To illustrate the changes, HOPE group members recently wrote down the word or two that best described their current state of mind. The results are represented as “word clouds” below.

The chronology of the changes is important. HOPE Connection’s spousal loss support program is designed to be a two-year program organized by the number of months since a person’s spouse has died. Group 1 is for people whose spouses have recently died. Group 5 is for people nearing two years since their spouses died.

In addition, a group called New Beginnings is for people past two years of grieving.

Group 1: For people whose spouses died within 0-4 months 

Note: Group 1 had the most number of words that only one or two people related to (which turns them into smaller words in the cloud). This seems to indicate there is a greater variety of thoughts and emotions at this stage.
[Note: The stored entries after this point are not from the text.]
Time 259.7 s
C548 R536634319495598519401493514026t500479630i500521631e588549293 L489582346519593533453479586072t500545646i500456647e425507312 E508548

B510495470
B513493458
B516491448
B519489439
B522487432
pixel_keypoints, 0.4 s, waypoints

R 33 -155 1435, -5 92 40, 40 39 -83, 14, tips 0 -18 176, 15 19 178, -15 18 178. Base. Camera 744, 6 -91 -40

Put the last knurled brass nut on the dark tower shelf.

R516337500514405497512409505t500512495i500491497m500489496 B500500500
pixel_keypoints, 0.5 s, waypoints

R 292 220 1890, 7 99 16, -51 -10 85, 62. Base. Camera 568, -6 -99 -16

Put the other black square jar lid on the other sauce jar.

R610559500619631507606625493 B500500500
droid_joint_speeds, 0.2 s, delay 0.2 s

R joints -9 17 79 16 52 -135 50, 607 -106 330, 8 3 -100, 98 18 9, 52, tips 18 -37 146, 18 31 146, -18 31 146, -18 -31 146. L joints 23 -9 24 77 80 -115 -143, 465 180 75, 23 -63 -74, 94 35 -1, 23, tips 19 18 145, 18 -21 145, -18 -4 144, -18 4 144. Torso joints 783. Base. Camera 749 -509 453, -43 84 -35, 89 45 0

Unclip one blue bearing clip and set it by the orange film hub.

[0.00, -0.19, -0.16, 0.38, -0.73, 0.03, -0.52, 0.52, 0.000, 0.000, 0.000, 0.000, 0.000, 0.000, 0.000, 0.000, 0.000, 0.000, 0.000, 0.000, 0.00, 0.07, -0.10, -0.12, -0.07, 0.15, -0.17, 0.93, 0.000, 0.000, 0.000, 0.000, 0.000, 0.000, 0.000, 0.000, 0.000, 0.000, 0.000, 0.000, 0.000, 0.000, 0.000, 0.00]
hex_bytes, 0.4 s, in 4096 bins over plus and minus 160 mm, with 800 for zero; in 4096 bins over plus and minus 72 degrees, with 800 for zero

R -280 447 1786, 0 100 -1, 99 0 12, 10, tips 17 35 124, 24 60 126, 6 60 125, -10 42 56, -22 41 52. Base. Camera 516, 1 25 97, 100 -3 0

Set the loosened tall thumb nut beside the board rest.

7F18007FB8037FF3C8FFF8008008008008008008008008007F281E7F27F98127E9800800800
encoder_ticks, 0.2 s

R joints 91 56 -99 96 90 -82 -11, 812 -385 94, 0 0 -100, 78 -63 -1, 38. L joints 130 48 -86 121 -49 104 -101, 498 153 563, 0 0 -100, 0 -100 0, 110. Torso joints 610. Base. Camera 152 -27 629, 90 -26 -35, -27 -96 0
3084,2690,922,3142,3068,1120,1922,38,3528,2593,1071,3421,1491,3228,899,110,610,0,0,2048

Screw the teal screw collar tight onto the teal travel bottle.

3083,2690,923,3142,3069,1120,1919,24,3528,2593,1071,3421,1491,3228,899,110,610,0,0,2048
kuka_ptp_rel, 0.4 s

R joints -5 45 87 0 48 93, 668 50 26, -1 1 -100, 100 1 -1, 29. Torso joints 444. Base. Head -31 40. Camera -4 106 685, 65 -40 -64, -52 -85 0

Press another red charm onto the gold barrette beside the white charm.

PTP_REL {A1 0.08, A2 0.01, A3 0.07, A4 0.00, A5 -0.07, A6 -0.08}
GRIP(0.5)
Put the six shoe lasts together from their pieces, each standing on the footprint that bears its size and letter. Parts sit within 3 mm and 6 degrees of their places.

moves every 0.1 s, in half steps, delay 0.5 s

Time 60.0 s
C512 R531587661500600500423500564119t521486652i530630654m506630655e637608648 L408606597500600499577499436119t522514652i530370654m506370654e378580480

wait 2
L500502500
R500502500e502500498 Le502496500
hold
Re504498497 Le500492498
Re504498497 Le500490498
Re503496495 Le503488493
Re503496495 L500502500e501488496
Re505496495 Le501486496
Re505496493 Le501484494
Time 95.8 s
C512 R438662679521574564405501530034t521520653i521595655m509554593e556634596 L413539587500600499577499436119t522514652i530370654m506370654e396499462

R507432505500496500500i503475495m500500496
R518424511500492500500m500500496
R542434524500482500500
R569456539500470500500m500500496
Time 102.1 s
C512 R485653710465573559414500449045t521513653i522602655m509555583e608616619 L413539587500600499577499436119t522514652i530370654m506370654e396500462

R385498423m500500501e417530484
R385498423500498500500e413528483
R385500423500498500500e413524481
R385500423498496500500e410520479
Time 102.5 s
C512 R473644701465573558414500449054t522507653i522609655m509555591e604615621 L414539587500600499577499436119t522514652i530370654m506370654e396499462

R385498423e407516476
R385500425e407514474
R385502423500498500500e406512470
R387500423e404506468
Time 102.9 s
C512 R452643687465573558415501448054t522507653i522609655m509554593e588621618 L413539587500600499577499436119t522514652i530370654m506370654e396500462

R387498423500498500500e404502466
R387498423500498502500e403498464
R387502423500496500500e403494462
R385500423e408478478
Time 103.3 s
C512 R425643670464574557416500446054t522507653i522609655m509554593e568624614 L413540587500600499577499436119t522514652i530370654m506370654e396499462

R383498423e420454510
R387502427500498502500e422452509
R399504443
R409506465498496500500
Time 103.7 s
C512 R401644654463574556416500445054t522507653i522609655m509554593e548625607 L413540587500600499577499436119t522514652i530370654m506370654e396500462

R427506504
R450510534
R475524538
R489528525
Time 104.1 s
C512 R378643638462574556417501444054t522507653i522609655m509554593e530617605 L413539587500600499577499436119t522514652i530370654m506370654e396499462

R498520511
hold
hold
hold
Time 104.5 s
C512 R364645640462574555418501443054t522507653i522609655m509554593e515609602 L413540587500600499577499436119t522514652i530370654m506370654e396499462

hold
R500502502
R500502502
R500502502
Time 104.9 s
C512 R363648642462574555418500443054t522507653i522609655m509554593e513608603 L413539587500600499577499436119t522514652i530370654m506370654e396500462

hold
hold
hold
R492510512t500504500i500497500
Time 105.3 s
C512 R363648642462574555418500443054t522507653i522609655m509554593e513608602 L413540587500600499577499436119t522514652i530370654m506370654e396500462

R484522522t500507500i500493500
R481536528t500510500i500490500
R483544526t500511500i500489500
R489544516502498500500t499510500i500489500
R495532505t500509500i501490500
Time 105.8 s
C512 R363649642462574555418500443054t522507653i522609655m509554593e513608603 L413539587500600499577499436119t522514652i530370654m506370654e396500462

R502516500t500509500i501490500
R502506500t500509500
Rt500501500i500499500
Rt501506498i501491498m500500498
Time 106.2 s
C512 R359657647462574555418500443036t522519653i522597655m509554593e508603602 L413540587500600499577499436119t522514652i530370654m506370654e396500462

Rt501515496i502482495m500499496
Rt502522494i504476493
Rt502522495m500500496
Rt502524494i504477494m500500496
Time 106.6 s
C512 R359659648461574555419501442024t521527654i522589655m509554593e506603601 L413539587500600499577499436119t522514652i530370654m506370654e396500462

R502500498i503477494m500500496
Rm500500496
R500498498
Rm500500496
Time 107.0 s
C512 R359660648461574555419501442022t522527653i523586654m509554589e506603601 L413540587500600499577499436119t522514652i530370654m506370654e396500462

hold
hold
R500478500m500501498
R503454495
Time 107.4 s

The words in the graphic that are too small to read easily are:

  • Some day I will be with him/her
  • Fly & cry
  • Depressed
  • Moving on
  • Adrift
  • Hopeful
  • Shallow
  • Depressed

 

Group 2: For people whose spouses died within 4-8 months 

The word in the graphic that is too small to read easily is:

  • Perplexed

 

Group 3: For people whose spouses died within 8-13 months 

The words in the graphic that are too small to read easily are:

  • Hope
  • Patient/Impatient
  • Control

 

Group 4: For people whose spouses died within 13-18 months 

The word in the graphic that is too small to read easily is:

  • Adrift

 

Group 5: For people whose spouses died within 18-24 months 

Note: This is the first group in which the word “loneliness” is mentioned. That is fairly striking, because that feeling is often expressed verbally in earlier groups. Apparently, it was not top of mind in the early groups during this exercise.

Mention of loneliness at this stage is an example of the peculiar nature of grieving. Sometimes both the therapists and group members comment that the second year of grieving is worse than the first — and sometimes that comment is challenged. It is difficult — and in the end may be unfair — to measure and compare the intensity of emotion during one time period to another. But this exercise shows that the balance of negative vs. positive emotions certainly changes, and that new emotions arise. So, is the loneliness of a Group 5 member “worse” than the sadness of that same member when they were in Group 1? It’s probably a good question for people to ask themselves as part of the grief process, but this exercise also makes it clear that “healed” is not a state that you magically attain on Day One of the 25th month.

New Beginnings: For people grieving more than two years

The words in the graphic that are too small to read easily are:

  • Nervous
  • Sad
  • Eh!
  • Worn out

The goal of this exercise was quite simple: to illustrate that, even though healing through grief may be slow, there is progress. With that in mind, members of the early groups may take heart from the members of Group 5 and New Beginnings and look forward to a time when the dominant feelings are “appreciative” and “hopeful.”